My Brightest Diamond – A Million and One
This is Shara Nova’s first full-length release following a divorce and a name change, and in many ways it seems to be a defiant “I am woman, hear me roar” sort of record establishing newfound independence for an artist who was already pretty determined to forge her own path. Stylistically, this seems like a logical progression from 2014’s This Is My Hand in the sense that it pushes her music in even more of an electronic direction, though I miss the woodwinds and marching bands and other bits of classical instrumentation that made that record such a fascinating synthesis of ideas.
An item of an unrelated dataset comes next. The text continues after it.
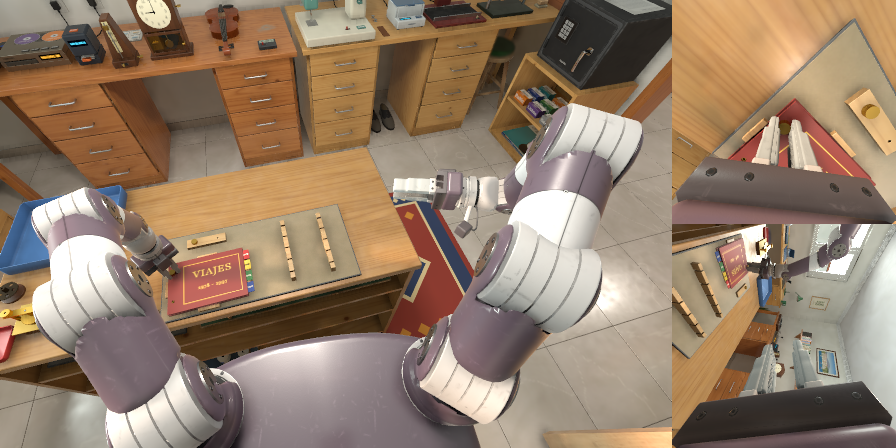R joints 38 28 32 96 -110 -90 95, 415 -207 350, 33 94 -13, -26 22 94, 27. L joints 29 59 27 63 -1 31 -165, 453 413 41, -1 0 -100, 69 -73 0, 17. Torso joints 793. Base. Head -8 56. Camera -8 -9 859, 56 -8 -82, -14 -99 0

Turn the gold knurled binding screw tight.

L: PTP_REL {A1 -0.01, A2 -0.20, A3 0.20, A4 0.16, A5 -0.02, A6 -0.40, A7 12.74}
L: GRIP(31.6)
This one might be even more experimental and all-over-the-place – it’s certainly been tough to see the bigger picture behind it on my first few trips through its 10 tracks, and if you’re looking for more straight-ahead bangers like the early single “Champagne”, you’re probably going to be disappointed. (The tough guitars in the first half of “You Wanna See My Teeth” might sort of qualify, as well as the provocative “White Noise”, which is confusingly placed at the end of the album.) But I do appreciate how the songs swing wildly back and forth between defiant, even physically confrontational statements of inner strength, and low-key, vulnerable, I-messed-up-and-I-miss-being-in-love ballads. Befitting her chosen stage name, My Brightest Diamond continues to demonstrate that she is a multifaceted artist who refuses to be dismissively classified by others.